街を歩く

美味いものを好きなだけ食べる

だから、料理をシェアするのは嫌いだ。一口ちょうだいと言われると断るわけにもいかず、仕方なく自分の皿を差し出すのだが、一口で終わらない人が多い。その対応として、コース料理で頼むことが多かった。
が、これも善意の一言で台無しにされる。私、これ食べないからどうぞと、差し出される。善意なのだと思うが、コース料理は「ちょうどの量」設定されているはずで、お隣の一品追加では適正量を超える。そして、これもあれもいらないからと二皿三皿押し付けられると、このコース選択が間違いだったと言われるのに等しい。
そんなことが続き、コース料理はやめて、注文の主導権を握る方向に転換した。「好きなものがあったら言ってね、あとは適当に私が注文するから」スタイルだ。
そして大事なことは、基本的に全部の料理を希望人数分注文することだ。これで、二、三品注文するとテーブルの上に乗りきらないくらいの量なる。当然、料理をシェアしようというものもいなくなる。自分勝手ということはわかっているので、強制はしないが、だいたいこれでうまく収まっている気がする。

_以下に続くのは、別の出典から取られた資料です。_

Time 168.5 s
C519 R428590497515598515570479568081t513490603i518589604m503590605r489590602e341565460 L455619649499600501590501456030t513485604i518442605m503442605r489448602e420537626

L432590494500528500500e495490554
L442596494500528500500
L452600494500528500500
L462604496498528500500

そんなわがままを果たすのにとても役立つお店が新宿歌舞伎町の近くにある。美味いものを食べたい時には、この店を含めて3軒ほどのローテーションで新宿界隈をうろうろしている。もう「新しいうまい店」を探すのには熱心ではなくなってしまった。気に入った店で、はずれなし、冒険なしでうまいものを食べていれば良いのだという、いわば安心志向で食事を楽しむ「人生最後の境地」にたどり着いたということだろう。

ホヤとコノワタの塩辛、バクライ。これを出す店は少ないが、冷たい日本酒のつまみとしては抜群というか、ある種至高の高みにある。これに匹敵するのは、塩ウニくらいだ。仙台の文化横町にある居酒屋で食べた塩ウニは絶品だった。全国のウニ名産地でウニを食べたわけではないが、仙台のウニは衝撃的だった。東京では、塩ウニにお目にかかったことがない。文化の違いか、嗜好の違いか。理由はよくわからない。ただ塩ウニには熱燗の方が良い。

東京周辺で食べる魚で一番好きなものは、カワハギの薄造りだではないか。肝醤油で食べると美味さが倍増する。大衆魚だと思うが、実はフグより美味いと個人的には思っている。これもシェアしないで、一人一匹食べるべき肴だと密かに信じている。八重洲にある老舗割烹の名物料理「鯛のポン酢」もこれと似たところがあり、比較的量の多い一人前はシェアせず独り占めにする。

逆に一皿の量が明らかに多いという料理もある。馬刺しはその典型で、三切れもあれば十分だといつも思うのだが、だいたいその倍以上が通常量らしい。これは、申し訳ないが、逆にシェアさせてくれと相方に頼むしかない。同行者が生肉嫌いであれば注文を断念するしかない。熊本の馬刺し屋で馬刺し三種森を独り占めして(一人で食べに行ったせいで)酷い目にあった記憶があルためだ。何ごともやりすぎ・食べすぎてはいけないという教訓だった。

煮物や炒め物は調整が難しい。意外とお値段の高いものは量が少ないので一人一皿原則は守りやすい。問題は安くて量が多いものになる。一人では食べきれない量が出てくると、それを注文するにはためらいが出る。この辺は、何度か行って実物を確かめるしかない。比較的大きな魚のカブト煮みたいのもが、一番判断の難しいメニューだろう。対のカブト煮と言われても、たいの「かぶと」の大きさには随分と差があるし・・・。

この店のおすすめの一品、豚の角煮も正直独り占めするのは問題がある。角煮は、なんとか一人で食べ切れる。しかし、添えられているのが角餅で、小ぶりではあるがご丁寧に二個ついている。この餅が曲者で、一人で完食すると、本日の食事はこれでおしまいとなる可能性が出てくる。危険物というしかない。
この日は、比較的大食の先輩と二人だったので、全てを完食できた。好きなものを好きなだけ食べて、お腹いっぱいになり気持ちよく酔っ払い、実にハイクォリティーな一夜だった。ちなみに注文は全て自分でしたので、我が人生、今夜に限り、一点の曇りなしという、プチ・ラオウ気分でありました。